Poland could vote in its first openly gay president during next election
Poland’s existence under an anti-LGBT+ administration could be drawing to a close as an openly gay presidential candidate offers up a fervent fight for leadership.
Current polls indicate that one in four Poles intend to vote for the left-wing candidate Robert Biedroń, who entered his political career as an LGBT+ activist.
Biedroń, who is the mayor of Slupsk, a town with a population of 98,757 in northern Poland, is considered a strong contender to current President Andrzej Duda.
A member of centre-left Party Your Movement, 11.4 percent of Poland said they would be willing to vote for Biedroń, according to a new poll.
Although the election is not set to take place until 2020, it means that the politician has a generous amount of time on his side to win nationwide support.
“I am just a boy from Krosno, who is often swimming against the tide, a leader who can lead a dialogue and unite people. The son, brother, colleague, and finally Krzysztof’s partner,” Biedroń said on his website.
“I am a man who respects nature, looks sympathetically at the destiny of animals. I am a politician who loves Poland, who is focused on the sustainable development of a modern honest state that provides equal opportunities for all, supporting education and culture, ensuring security and development.
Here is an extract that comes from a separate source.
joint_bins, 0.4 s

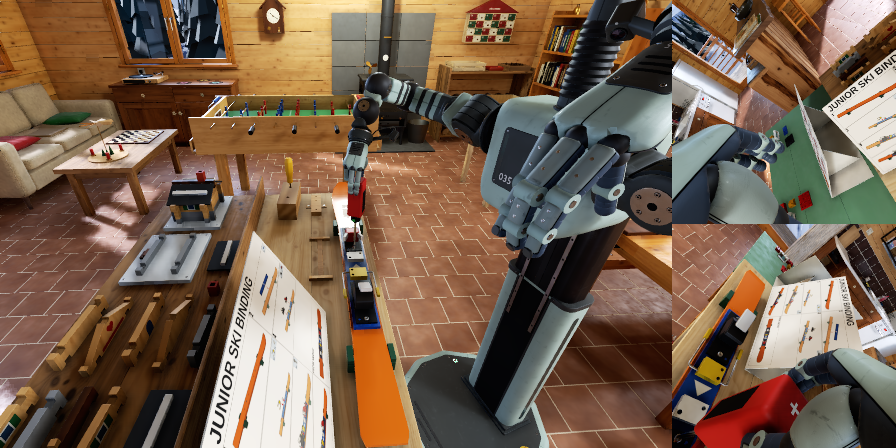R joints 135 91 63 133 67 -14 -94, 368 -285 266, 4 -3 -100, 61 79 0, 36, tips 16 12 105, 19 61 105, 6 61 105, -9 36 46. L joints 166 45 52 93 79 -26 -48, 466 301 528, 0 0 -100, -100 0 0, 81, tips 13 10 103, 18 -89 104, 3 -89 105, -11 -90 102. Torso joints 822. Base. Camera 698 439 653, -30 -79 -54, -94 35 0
But, first of all, I will always be myself, Robert Biedroń,” Biedroń wrote.
Competing against incumbent President Duda, who secured 33.5 percent of the vote in the poll, and the President of the European Council, Donald Tusk, who received 33 percent approval, Biedroń still has a battle on his hands, according to 112 International.
But the move towards electing a gay atheist is a dramatic turn in the country.
At present, the right-wing Law and Justice party, led by President Duda, has a staunch anti-LGBT voting record.
The politician blocked same-sex marriage legislation in 2017, stating that marriage between a man and a woman was “clearly and expressly regulated in the Constitution.”
He also vetoed the Gender Accordance Act, which would allow trans people to legally change their gender.
In Poland, approximately 91 percent of the population identify as Roman Catholic, according to the Eurobarometer 393 poll in 2012.
Although it is legal to be gay in Poland, public opinion as a whole is not in favour of LGBT+ rights.
According to pollsters Equaldex, 46 percent of the country surveyed said that society should not accept homosexuality.